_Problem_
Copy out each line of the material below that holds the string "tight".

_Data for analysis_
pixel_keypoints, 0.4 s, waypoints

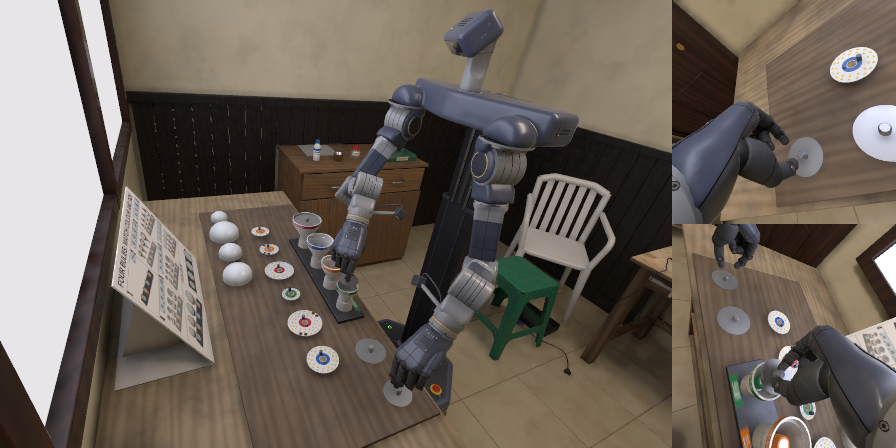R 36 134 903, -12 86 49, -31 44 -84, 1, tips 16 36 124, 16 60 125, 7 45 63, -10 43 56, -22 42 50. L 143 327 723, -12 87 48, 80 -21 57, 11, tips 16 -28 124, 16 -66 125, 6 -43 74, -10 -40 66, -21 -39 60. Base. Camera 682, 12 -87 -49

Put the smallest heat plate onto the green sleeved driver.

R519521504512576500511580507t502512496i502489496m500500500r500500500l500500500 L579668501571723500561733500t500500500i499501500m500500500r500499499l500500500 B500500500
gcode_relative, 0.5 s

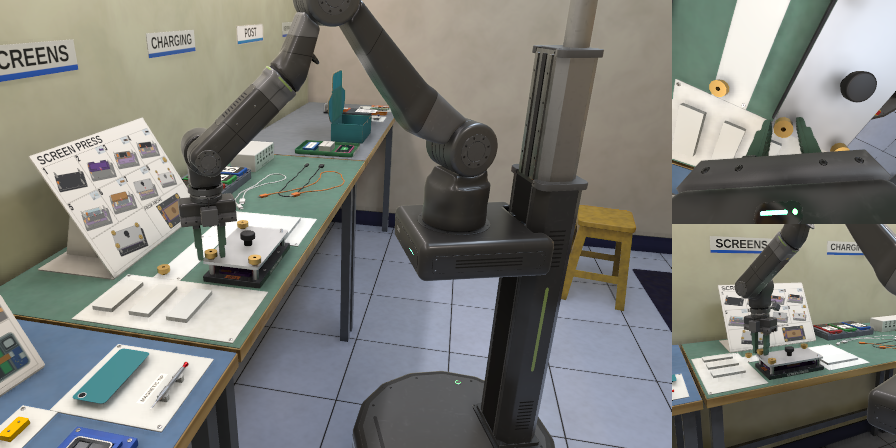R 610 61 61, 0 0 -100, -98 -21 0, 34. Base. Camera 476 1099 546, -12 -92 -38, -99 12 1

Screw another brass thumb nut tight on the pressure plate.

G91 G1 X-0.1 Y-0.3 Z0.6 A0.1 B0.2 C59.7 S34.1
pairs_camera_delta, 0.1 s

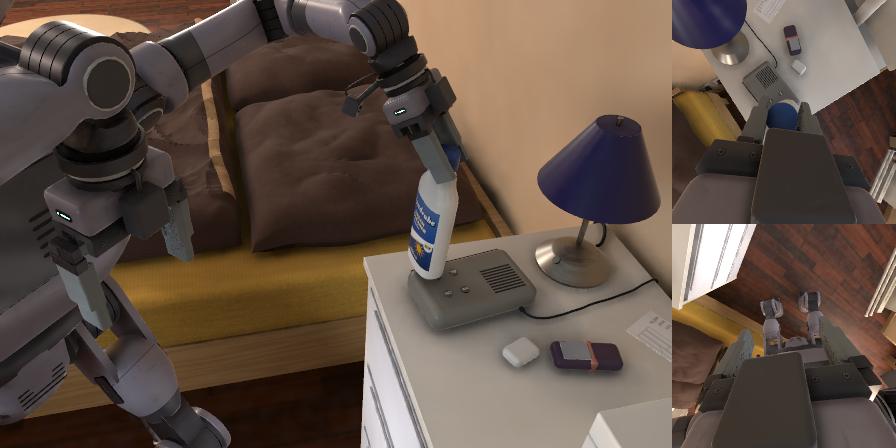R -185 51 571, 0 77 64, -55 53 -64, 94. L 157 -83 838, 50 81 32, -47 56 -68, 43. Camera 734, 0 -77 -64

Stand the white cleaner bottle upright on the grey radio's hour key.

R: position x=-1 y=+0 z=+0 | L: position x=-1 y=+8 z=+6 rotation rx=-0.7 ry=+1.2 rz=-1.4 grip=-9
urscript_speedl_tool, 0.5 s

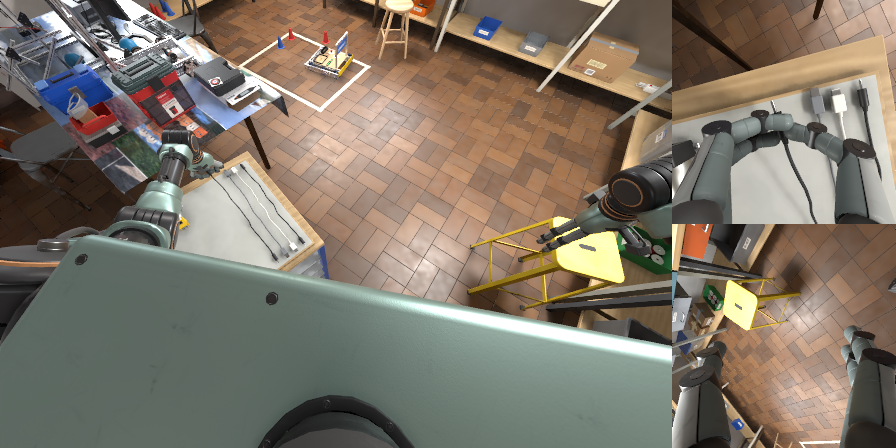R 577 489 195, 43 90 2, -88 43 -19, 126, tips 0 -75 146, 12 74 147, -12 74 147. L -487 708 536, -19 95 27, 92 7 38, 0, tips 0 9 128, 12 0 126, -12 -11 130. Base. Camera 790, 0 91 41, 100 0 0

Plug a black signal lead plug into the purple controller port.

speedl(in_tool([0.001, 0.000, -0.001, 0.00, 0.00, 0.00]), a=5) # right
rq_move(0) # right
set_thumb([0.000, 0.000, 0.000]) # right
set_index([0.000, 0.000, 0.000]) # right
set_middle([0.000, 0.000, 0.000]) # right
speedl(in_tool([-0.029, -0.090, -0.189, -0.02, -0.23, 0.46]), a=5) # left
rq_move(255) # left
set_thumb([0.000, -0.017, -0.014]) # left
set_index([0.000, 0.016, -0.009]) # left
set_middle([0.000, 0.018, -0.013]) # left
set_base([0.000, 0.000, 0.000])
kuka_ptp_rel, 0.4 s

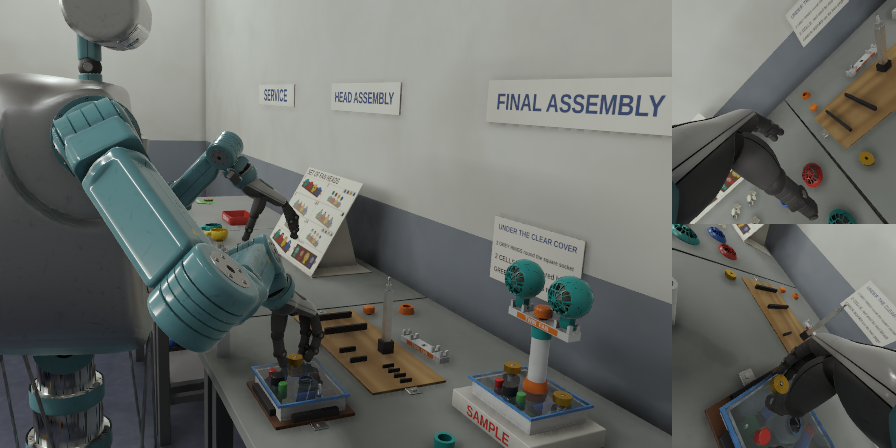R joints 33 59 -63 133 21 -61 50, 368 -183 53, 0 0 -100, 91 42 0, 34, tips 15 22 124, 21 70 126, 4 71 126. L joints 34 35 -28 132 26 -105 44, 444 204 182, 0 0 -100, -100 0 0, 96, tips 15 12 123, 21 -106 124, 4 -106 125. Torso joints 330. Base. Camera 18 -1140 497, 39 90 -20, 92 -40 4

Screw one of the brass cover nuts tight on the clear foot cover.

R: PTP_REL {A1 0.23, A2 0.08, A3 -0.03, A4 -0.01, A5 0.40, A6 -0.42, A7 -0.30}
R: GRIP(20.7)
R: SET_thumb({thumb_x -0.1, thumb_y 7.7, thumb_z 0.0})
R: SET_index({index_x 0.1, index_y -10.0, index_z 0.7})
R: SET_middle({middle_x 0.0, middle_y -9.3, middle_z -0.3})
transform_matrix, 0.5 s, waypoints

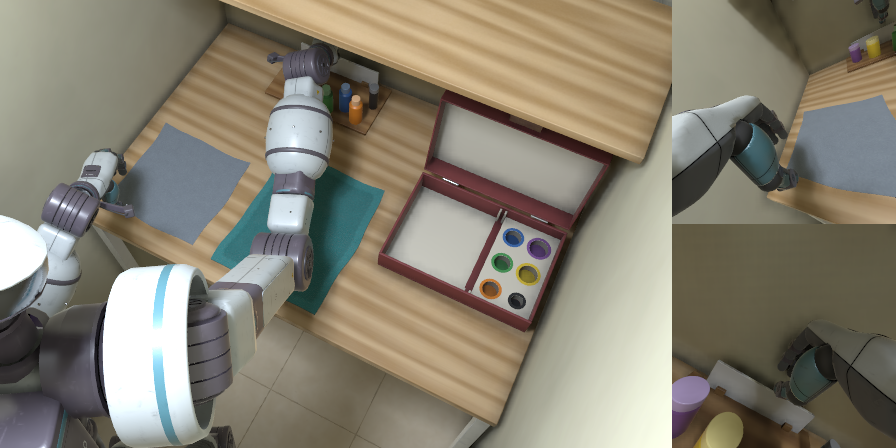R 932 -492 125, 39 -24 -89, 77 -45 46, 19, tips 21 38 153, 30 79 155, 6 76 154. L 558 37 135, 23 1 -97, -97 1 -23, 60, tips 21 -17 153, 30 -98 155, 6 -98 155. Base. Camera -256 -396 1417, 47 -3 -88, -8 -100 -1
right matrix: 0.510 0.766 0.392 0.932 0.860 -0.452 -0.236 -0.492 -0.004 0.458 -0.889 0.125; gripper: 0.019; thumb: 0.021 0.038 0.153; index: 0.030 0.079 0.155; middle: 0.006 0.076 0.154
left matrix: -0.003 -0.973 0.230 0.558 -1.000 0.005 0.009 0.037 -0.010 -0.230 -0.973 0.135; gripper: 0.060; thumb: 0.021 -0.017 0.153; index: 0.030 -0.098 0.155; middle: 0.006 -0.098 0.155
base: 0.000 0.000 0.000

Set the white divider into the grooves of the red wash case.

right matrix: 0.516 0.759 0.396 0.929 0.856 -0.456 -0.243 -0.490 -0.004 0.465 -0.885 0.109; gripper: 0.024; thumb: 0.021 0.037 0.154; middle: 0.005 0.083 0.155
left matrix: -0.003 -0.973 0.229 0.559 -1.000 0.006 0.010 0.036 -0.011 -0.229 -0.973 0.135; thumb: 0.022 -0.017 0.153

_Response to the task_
Screw another brass thumb nut tight on the pressure plate.
Screw one of the brass cover nuts tight on the clear foot cover.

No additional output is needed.